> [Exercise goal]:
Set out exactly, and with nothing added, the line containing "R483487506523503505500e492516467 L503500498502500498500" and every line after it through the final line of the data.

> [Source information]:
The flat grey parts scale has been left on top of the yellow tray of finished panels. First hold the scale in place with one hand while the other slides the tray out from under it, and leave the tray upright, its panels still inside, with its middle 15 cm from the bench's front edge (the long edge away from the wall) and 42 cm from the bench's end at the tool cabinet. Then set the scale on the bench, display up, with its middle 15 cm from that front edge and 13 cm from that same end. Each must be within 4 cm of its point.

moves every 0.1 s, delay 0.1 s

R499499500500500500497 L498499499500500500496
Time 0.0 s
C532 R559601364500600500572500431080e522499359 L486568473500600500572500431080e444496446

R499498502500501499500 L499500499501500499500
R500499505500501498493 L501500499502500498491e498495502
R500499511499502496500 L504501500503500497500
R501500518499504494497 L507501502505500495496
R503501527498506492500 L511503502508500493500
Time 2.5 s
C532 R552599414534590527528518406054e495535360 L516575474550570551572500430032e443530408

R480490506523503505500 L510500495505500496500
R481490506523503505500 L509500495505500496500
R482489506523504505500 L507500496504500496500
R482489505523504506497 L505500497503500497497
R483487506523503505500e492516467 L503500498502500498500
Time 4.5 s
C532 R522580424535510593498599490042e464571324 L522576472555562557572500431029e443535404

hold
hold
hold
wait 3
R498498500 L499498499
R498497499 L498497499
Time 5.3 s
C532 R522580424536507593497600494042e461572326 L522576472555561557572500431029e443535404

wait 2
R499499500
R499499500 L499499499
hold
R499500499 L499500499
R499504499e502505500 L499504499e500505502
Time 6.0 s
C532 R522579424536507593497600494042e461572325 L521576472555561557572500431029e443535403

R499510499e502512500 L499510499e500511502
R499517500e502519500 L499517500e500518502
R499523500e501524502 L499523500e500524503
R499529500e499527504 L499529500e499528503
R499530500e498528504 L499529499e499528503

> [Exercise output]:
R483487506523503505500e492516467 L503500498502500498500
Time 4.5 s
C532 R522580424535510593498599490042e464571324 L522576472555562557572500431029e443535404

hold
hold
hold
wait 3
R498498500 L499498499
R498497499 L498497499
Time 5.3 s
C532 R522580424536507593497600494042e461572326 L522576472555561557572500431029e443535404

wait 2
R499499500
R499499500 L499499499
hold
R499500499 L499500499
R499504499e502505500 L499504499e500505502
Time 6.0 s
C532 R522579424536507593497600494042e461572325 L521576472555561557572500431029e443535403

R499510499e502512500 L499510499e500511502
R499517500e502519500 L499517500e500518502
R499523500e501524502 L499523500e500524503
R499529500e499527504 L499529500e499528503
R499530500e498528504 L499529499e499528503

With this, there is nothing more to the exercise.